A moda agora é respeitar os direitos humanos?

A indústria da moda muitas vezes tem sido associada a violações do direitos humanos. Mas não precisa ser assim

Historicamente, a indústria da moda tem sido associada a uma série de violações de direitos humanos, incluindo trabalho infantil, trabalho forçado, salários injustos, e condições de trabalho inseguras e insalubres. Além disso, o impacto ambiental da moda rápida (fast fashion) — desde a poluição da água com produtos químicos tóxicos até a contribuição significativa para o acúmulo de resíduos têxteis — levanta questões críticas sobre a sustentabilidade do setor. A necessidade urgente de se adaptar a padrões mais sustentáveis e éticos não é apenas uma resposta às crescentes pressões regulatórias e às demandas dos consumidores, mas também um imperativo moral e ambiental.

No Brasil, há um movimento crescente dentro da indústria da moda para abraçar os princípios de ESG (ambientais, sociais e de governança), como um meio de reformar práticas históricas e alinhar-se com padrões éticos mais elevados. O aumento dos brechós online e a crescente adoção de práticas de logística reversa por grandes marcas são indicativos de uma mudança de paradigma em direção a um modelo de negócios mais circular e responsável. Estas iniciativas não apenas ajudam a mitigar o impacto ambiental da indústria, mas também promovem a inclusão social e econômica, ao oferecer alternativas acessíveis e sustentáveis para as consumidoras e os consumidores.

No âmbito das diretivas internacionais, destacam-se os Princípios Orientadores sobre Empresas e Direitos Humanos da ONU, conhecidos como Princípios Ruggie, surgem como um marco normativo fundamental, instando as empresas a identificar, prevenir e mitigar impactos negativos sobre os direitos humanos em suas cadeias de suprimentos. Estes princípios estabelecem uma estrutura clara para a responsabilidade corporativa, enfatizando a importância de processos de devida diligência para evitar a cumplicidade em violações de direitos humanos. No cerne dessa abordagem está a expectativa de que as empresas não apenas respeitem os direitos humanos, mas também tomem medidas proativas para promover práticas justas e sustentáveis em todas as suas operações.

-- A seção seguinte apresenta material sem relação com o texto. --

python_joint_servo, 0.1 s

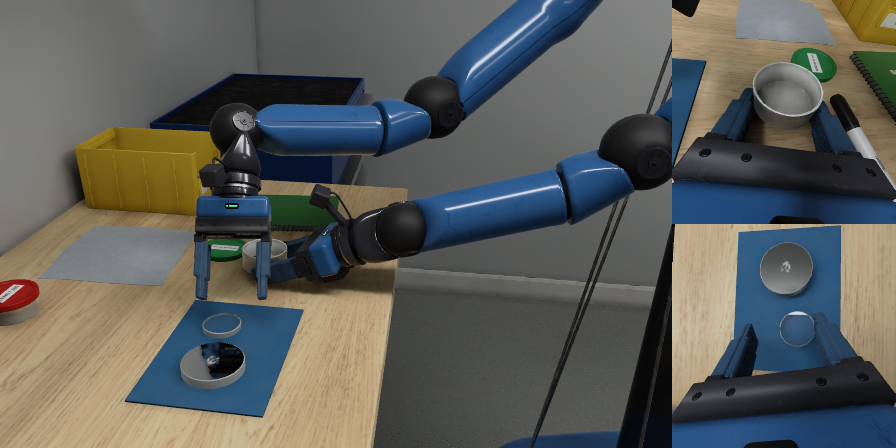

Contudo, o greenwashing – uma combinação de “green” (verde), com “washing” (lavagem ou apagamento), – expressão que significa encobrir ou dissimular fatos, representa um risco sério para a credibilidade e a autenticidade do movimento da indústria da moda em direção à sustentabilidade. O objetivo é capitalizar sobre a crescente preocupação com questões ambientais, atraindo-os com uma imagem de responsabilidade que não corresponde à realidade. O greenwashing não apenas engana os consumidores e as consumidoras, que buscam fazer escolhas mais responsáveis, mas também mina os esforços legítimos de empresas verdadeiramente comprometidas com a mudança positiva.

Neste contexto, a transparência torna-se um pilar fundamental. É essencial que as empresas não apenas adotem práticas de sustentabilidade genuínas, mas também se comprometam com a transparência em suas operações e cadeias de suprimentos. Isso inclui relatar de forma clara e verificável suas ações e impactos ambientais e sociais, permitindo que consumidores, investidores e partes interessadas avaliem e comparem o desempenho de sustentabilidade das empresas de forma objetiva.

A adoção de padrões internacionais, como os Princípios Ruggie e as diretrizes de ESG, estabelece um quadro de responsabilidade e transparência que as empresas podem seguir. Além disso, regulamentações mais rigorosas e ações de fiscalização por parte dos órgãos governamentais e instituições independentes são cruciais para garantir que as empresas sejam responsabilizadas por suas alegações de sustentabilidade.

Em última análise, a jornada da indústria da moda em direção a um futuro mais sustentável e ético é um reflexo do crescente consenso global sobre a importância dos direitos humanos e da sustentabilidade ambiental. À medida que avançamos, a capacidade da indústria da moda de se adaptar nesta direção não só definirá o seu sucesso no mercado, mas também o seu legado no mundo.